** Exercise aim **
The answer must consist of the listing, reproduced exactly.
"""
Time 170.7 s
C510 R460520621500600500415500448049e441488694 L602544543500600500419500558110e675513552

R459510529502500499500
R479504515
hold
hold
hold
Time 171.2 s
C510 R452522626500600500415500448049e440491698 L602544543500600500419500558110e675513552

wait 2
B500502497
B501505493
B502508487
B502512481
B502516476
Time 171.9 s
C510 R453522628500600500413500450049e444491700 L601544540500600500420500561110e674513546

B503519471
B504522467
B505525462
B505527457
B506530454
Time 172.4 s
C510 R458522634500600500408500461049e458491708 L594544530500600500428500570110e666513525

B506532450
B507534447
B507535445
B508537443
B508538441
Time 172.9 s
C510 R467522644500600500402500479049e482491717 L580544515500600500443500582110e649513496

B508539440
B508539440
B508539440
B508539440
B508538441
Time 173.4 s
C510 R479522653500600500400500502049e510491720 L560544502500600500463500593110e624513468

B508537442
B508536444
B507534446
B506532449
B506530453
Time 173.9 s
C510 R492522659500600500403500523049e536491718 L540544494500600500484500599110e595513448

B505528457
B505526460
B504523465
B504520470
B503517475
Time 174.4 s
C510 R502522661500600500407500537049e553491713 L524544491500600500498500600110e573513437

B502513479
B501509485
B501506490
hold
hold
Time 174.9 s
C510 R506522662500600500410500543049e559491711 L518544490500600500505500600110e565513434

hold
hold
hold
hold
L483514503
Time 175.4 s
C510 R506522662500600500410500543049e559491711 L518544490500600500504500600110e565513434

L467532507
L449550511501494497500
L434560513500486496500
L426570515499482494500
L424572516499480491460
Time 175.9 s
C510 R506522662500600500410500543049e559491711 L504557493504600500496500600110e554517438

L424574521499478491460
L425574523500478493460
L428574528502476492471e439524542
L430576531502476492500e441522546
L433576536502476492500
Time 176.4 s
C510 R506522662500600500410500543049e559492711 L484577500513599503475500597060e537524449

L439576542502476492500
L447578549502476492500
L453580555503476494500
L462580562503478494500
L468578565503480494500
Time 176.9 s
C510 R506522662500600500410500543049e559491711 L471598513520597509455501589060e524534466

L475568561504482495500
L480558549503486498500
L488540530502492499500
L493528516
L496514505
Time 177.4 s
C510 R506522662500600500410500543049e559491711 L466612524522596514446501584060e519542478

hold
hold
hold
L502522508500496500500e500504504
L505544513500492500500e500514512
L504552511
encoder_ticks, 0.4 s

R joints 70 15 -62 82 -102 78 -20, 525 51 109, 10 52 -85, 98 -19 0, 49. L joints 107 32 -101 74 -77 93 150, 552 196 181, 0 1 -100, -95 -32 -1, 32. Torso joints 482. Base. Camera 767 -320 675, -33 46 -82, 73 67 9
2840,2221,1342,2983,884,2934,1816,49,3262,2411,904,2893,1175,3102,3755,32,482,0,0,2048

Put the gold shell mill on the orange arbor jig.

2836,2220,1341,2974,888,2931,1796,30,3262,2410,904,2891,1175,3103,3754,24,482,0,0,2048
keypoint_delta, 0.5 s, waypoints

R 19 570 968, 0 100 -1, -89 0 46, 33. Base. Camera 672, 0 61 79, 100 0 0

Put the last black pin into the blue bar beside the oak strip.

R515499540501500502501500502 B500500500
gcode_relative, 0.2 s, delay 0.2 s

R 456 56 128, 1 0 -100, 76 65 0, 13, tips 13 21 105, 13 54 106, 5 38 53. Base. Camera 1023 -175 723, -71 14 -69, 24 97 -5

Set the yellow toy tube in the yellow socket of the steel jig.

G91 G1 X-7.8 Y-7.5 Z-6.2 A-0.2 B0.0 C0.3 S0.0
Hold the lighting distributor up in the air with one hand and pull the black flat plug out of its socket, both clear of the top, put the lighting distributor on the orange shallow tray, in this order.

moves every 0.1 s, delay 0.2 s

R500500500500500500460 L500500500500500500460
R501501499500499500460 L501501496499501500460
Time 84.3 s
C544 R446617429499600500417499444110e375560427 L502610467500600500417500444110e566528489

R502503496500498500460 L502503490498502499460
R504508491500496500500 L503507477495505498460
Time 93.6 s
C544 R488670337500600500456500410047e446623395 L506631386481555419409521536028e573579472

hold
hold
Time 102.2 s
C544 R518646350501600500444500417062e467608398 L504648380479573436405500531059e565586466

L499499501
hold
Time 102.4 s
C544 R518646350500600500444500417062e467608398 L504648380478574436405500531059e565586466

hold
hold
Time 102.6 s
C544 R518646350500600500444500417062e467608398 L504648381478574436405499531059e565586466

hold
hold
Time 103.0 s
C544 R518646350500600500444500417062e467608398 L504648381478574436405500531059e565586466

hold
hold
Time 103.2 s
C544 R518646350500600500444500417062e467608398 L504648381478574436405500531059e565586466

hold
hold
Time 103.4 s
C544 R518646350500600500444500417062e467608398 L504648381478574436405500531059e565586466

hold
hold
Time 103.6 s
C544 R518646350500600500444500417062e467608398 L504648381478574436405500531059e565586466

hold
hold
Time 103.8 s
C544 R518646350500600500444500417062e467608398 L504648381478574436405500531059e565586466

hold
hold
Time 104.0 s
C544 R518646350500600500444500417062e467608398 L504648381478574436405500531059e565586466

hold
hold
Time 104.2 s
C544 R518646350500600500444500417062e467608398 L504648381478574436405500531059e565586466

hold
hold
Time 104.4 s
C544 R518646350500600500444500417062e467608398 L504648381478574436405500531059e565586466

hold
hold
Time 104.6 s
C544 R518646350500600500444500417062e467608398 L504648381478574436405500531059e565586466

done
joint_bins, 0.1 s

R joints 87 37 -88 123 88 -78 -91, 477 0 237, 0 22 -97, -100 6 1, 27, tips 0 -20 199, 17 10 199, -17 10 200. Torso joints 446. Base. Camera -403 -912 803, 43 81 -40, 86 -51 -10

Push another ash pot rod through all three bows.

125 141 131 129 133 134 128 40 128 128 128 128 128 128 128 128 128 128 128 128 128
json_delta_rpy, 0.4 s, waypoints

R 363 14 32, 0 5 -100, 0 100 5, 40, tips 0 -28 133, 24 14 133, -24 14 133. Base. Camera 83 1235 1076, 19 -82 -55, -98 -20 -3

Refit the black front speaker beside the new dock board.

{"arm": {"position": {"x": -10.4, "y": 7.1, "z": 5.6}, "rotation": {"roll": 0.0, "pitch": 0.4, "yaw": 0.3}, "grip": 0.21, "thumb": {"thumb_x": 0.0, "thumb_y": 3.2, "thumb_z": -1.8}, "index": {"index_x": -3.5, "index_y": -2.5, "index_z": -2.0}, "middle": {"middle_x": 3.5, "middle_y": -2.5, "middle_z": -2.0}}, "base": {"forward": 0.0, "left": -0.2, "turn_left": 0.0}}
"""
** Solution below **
Time 170.7 s
C510 R460520621500600500415500448049e441488694 L602544543500600500419500558110e675513552

R459510529502500499500
R479504515
hold
hold
hold
Time 171.2 s
C510 R452522626500600500415500448049e440491698 L602544543500600500419500558110e675513552

wait 2
B500502497
B501505493
B502508487
B502512481
B502516476
Time 171.9 s
C510 R453522628500600500413500450049e444491700 L601544540500600500420500561110e674513546

B503519471
B504522467
B505525462
B505527457
B506530454
Time 172.4 s
C510 R458522634500600500408500461049e458491708 L594544530500600500428500570110e666513525

B506532450
B507534447
B507535445
B508537443
B508538441
Time 172.9 s
C510 R467522644500600500402500479049e482491717 L580544515500600500443500582110e649513496

B508539440
B508539440
B508539440
B508539440
B508538441
Time 173.4 s
C510 R479522653500600500400500502049e510491720 L560544502500600500463500593110e624513468

B508537442
B508536444
B507534446
B506532449
B506530453
Time 173.9 s
C510 R492522659500600500403500523049e536491718 L540544494500600500484500599110e595513448

B505528457
B505526460
B504523465
B504520470
B503517475
Time 174.4 s
C510 R502522661500600500407500537049e553491713 L524544491500600500498500600110e573513437

B502513479
B501509485
B501506490
hold
hold
Time 174.9 s
C510 R506522662500600500410500543049e559491711 L518544490500600500505500600110e565513434

hold
hold
hold
hold
L483514503
Time 175.4 s
C510 R506522662500600500410500543049e559491711 L518544490500600500504500600110e565513434

L467532507
L449550511501494497500
L434560513500486496500
L426570515499482494500
L424572516499480491460
Time 175.9 s
C510 R506522662500600500410500543049e559491711 L504557493504600500496500600110e554517438

L424574521499478491460
L425574523500478493460
L428574528502476492471e439524542
L430576531502476492500e441522546
L433576536502476492500
Time 176.4 s
C510 R506522662500600500410500543049e559492711 L484577500513599503475500597060e537524449

L439576542502476492500
L447578549502476492500
L453580555503476494500
L462580562503478494500
L468578565503480494500
Time 176.9 s
C510 R506522662500600500410500543049e559491711 L471598513520597509455501589060e524534466

L475568561504482495500
L480558549503486498500
L488540530502492499500
L493528516
L496514505
Time 177.4 s
C510 R506522662500600500410500543049e559491711 L466612524522596514446501584060e519542478

hold
hold
hold
L502522508500496500500e500504504
L505544513500492500500e500514512
L504552511
encoder_ticks, 0.4 s

R joints 70 15 -62 82 -102 78 -20, 525 51 109, 10 52 -85, 98 -19 0, 49. L joints 107 32 -101 74 -77 93 150, 552 196 181, 0 1 -100, -95 -32 -1, 32. Torso joints 482. Base. Camera 767 -320 675, -33 46 -82, 73 67 9
2840,2221,1342,2983,884,2934,1816,49,3262,2411,904,2893,1175,3102,3755,32,482,0,0,2048

Put the gold shell mill on the orange arbor jig.

2836,2220,1341,2974,888,2931,1796,30,3262,2410,904,2891,1175,3103,3754,24,482,0,0,2048
keypoint_delta, 0.5 s, waypoints

R 19 570 968, 0 100 -1, -89 0 46, 33. Base. Camera 672, 0 61 79, 100 0 0

Put the last black pin into the blue bar beside the oak strip.

R515499540501500502501500502 B500500500
gcode_relative, 0.2 s, delay 0.2 s

R 456 56 128, 1 0 -100, 76 65 0, 13, tips 13 21 105, 13 54 106, 5 38 53. Base. Camera 1023 -175 723, -71 14 -69, 24 97 -5

Set the yellow toy tube in the yellow socket of the steel jig.

G91 G1 X-7.8 Y-7.5 Z-6.2 A-0.2 B0.0 C0.3 S0.0
Hold the lighting distributor up in the air with one hand and pull the black flat plug out of its socket, both clear of the top, put the lighting distributor on the orange shallow tray, in this order.

moves every 0.1 s, delay 0.2 s

R500500500500500500460 L500500500500500500460
R501501499500499500460 L501501496499501500460
Time 84.3 s
C544 R446617429499600500417499444110e375560427 L502610467500600500417500444110e566528489

R502503496500498500460 L502503490498502499460
R504508491500496500500 L503507477495505498460
Time 93.6 s
C544 R488670337500600500456500410047e446623395 L506631386481555419409521536028e573579472

hold
hold
Time 102.2 s
C544 R518646350501600500444500417062e467608398 L504648380479573436405500531059e565586466

L499499501
hold
Time 102.4 s
C544 R518646350500600500444500417062e467608398 L504648380478574436405500531059e565586466

hold
hold
Time 102.6 s
C544 R518646350500600500444500417062e467608398 L504648381478574436405499531059e565586466

hold
hold
Time 103.0 s
C544 R518646350500600500444500417062e467608398 L504648381478574436405500531059e565586466

hold
hold
Time 103.2 s
C544 R518646350500600500444500417062e467608398 L504648381478574436405500531059e565586466

hold
hold
Time 103.4 s
C544 R518646350500600500444500417062e467608398 L504648381478574436405500531059e565586466

hold
hold
Time 103.6 s
C544 R518646350500600500444500417062e467608398 L504648381478574436405500531059e565586466

hold
hold
Time 103.8 s
C544 R518646350500600500444500417062e467608398 L504648381478574436405500531059e565586466

hold
hold
Time 104.0 s
C544 R518646350500600500444500417062e467608398 L504648381478574436405500531059e565586466

hold
hold
Time 104.2 s
C544 R518646350500600500444500417062e467608398 L504648381478574436405500531059e565586466

hold
hold
Time 104.4 s
C544 R518646350500600500444500417062e467608398 L504648381478574436405500531059e565586466

hold
hold
Time 104.6 s
C544 R518646350500600500444500417062e467608398 L504648381478574436405500531059e565586466

done
joint_bins, 0.1 s

R joints 87 37 -88 123 88 -78 -91, 477 0 237, 0 22 -97, -100 6 1, 27, tips 0 -20 199, 17 10 199, -17 10 200. Torso joints 446. Base. Camera -403 -912 803, 43 81 -40, 86 -51 -10

Push another ash pot rod through all three bows.

125 141 131 129 133 134 128 40 128 128 128 128 128 128 128 128 128 128 128 128 128
json_delta_rpy, 0.4 s, waypoints

R 363 14 32, 0 5 -100, 0 100 5, 40, tips 0 -28 133, 24 14 133, -24 14 133. Base. Camera 83 1235 1076, 19 -82 -55, -98 -20 -3

Refit the black front speaker beside the new dock board.

{"arm": {"position": {"x": -10.4, "y": 7.1, "z": 5.6}, "rotation": {"roll": 0.0, "pitch": 0.4, "yaw": 0.3}, "grip": 0.21, "thumb": {"thumb_x": 0.0, "thumb_y": 3.2, "thumb_z": -1.8}, "index": {"index_x": -3.5, "index_y": -2.5, "index_z": -2.0}, "middle": {"middle_x": 3.5, "middle_y": -2.5, "middle_z": -2.0}}, "base": {"forward": 0.0, "left": -0.2, "turn_left": 0.0}}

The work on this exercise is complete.